18.1. E’ difatti innegabile che, nel caso di specie, l’interprete sia chiamato a confrontarsi con una vicenda di nullita’ efficacemente definita impropria o atipica – a tacer d’altro perche’ il contratto produce i suoi effetti almeno fino a trenta giorni dalla sua stipulazione, termine ultimo per effettuare la registrazione, per poi assumere la qualificazione negativa sancita dal legislatore, mentre l’ammissibilita’ di un effetto di sanatoria troverebbe ulteriore conferma nella interpretazione sistematica delle norme di registro, e, segnatamente, di quelle sulla registrazione d’ufficio (Decreto del Presidente della Repubblica n. 131 del 1986, articoli 15 e 65).

  1. La conseguente questione che si pone, all’esito del riconoscimento, alla registrazione tardiva, di un effetto sanante, e’ quella se tale effetto operi una reviviscenza del contratto con effetti retroattivi o meno.

19.1. La evidente anomalia della vicenda, che diacronicamente alterna una fase di piena validita’ ed efficacia del rapporto contrattuale ad una in cui subentra la totale invalidita’ ed inefficacia proprie della disciplina della nullita’, in assenza di significativi indici normativi che possano indirizzare l’interprete verso l’una o l’altra soluzione (la sola fattispecie di sanatoria ove viene sancita espressamente la retroattivita’ e’ quella di cui all’articolo 2379 bis c.c., in tema di verbali assembleari di societa’), induce a ritenere che l’effetto sanante sia destinato a retroagire alla data della conclusione del contratto (in termini, di recente, Cass. sez. III n. 10498 del 2017).

19.1. L’effetto di sanatoria con efficacia retroattiva consente, difatti, di stabilizzare definitivamente gli (assai instabili) effetti del contratto, assicurando piena tutela alla parte debole del rapporto, volta che il conduttore non sara’ esposto ad azioni di rilascio, godra’ della durata della locazione come prevista ab origine nel contratto (e non dalla data della registrazione che, intervenendo a distanza di tempo dalla stipulazione, ne abbrevierebbe significativamente quanto arbitrariamente i termini di scadenza), conservera’ il diritto all’avviamento, quello alla prelazione, ed ancora quello alla libera trasferibilita’ dell’azienda e del contratto.

19.2. Una diversa opzione, collocando il dies a quo della convenzione negoziale soltanto alla data della registrazione (lasciandone inalterato il dies ad quem), finirebbe poi per contrastare con la stessa disciplina legale della durata del contratto, ponendosi al di fuori della stessa ratio della sanatoria, che finirebbe per creare un impredicabile effetto di novazione del contratto originario (indirettamente) per factum principis.

  1. Resta ora da esaminare se tale conclusione possa estendersi anche al caso che oggi occupa la Corte, e cioe’ all’ipotesi in cui la fattispecie concreta sia costituita da un accordo simulatorio cui consegua non gia’ la tardiva registrazione dell’intero contratto che preveda, ab origine, la corresponsione del canone reale, ma quella del solo patto dissimulato (raccordo integrativo” del caso di specie) volto ad occultare un canone maggiore, dopo che il contratto contenente il canone simulato sia stato a sua volta e previamente registrato, sulla premessa per cui la sanatoria da tardiva registrazione elimina soltanto la nullita’ (testuale) sopravvenuta, lasciando impregiudicata la sorte del contratto qual era fino alla violazione dell’obbligo di registrazione (inidonea a spiegare efficacia sanante su di una eventuale nullita’ da vizio genetico).

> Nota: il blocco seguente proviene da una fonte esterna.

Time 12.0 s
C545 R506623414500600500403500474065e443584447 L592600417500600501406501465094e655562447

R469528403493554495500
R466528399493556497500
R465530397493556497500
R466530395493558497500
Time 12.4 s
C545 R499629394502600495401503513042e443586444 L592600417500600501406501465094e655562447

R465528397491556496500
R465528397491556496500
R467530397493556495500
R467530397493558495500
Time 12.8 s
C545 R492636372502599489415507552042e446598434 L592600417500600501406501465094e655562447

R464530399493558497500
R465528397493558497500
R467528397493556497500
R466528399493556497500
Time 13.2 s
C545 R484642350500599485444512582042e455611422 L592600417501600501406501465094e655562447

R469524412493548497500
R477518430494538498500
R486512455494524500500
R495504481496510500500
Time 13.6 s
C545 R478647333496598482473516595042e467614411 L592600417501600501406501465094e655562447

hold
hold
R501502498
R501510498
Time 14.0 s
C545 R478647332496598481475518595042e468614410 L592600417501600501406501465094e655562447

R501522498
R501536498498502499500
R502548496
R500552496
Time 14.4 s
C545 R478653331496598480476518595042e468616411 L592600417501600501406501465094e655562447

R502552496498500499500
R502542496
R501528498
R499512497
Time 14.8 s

La eventuale sanatoria della nullita’ sopravvenuta, in altri termini, non esime l’interprete dall’esaminare il contratto nel suo status quo ante.

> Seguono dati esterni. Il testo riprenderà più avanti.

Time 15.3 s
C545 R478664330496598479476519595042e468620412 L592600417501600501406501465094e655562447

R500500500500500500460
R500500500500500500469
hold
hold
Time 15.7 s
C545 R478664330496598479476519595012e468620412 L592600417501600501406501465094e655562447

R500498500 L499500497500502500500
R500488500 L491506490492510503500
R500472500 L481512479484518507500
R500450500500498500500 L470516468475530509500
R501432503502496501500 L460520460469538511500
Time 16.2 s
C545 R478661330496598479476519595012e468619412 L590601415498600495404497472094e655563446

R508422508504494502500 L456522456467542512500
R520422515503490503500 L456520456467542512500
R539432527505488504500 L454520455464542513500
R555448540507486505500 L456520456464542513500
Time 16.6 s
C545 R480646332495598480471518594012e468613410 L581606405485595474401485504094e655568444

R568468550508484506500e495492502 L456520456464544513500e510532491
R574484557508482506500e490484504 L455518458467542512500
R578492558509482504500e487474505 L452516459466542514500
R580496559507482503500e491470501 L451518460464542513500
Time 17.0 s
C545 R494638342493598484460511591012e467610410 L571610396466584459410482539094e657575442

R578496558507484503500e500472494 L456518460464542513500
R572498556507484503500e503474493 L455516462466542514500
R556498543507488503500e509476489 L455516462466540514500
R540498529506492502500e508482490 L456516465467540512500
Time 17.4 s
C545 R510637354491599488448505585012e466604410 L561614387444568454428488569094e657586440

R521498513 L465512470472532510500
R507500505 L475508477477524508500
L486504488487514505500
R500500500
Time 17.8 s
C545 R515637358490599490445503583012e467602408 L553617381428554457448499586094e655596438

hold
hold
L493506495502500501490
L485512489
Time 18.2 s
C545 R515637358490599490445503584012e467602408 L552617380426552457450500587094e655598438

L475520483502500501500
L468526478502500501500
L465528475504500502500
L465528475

  1. Tanto la giurisprudenza quanto la dottrina che hanno affrontato il tema della nullita’ introdotta dall’articolo 1, comma 346 cit. hanno, difatti, trattato le connesse problematiche senza distinguere tra le ipotesi di totale omissione della registrazione del contratto contenente ab origine l’indicazione del canone realmente dovuto (in assenza, pertanto, di qualsivoglia procedimento simulatorio) e quelle di simulazione del canone con registrazione del solo contratto simulato recante un canone inferiore, cui acceda il cd. “accordo integrativo” con canone maggiorato (ipotesi alla quale potrebbe ancora aggiungersi quella della mancata registrazione dello stesso contratto contenente il canone simulato, oltre che del detto accordo integrativo).
  2. E’ convincimento del collegio che le due fattispecie non consentano di pervenire ad una soluzione omogenea.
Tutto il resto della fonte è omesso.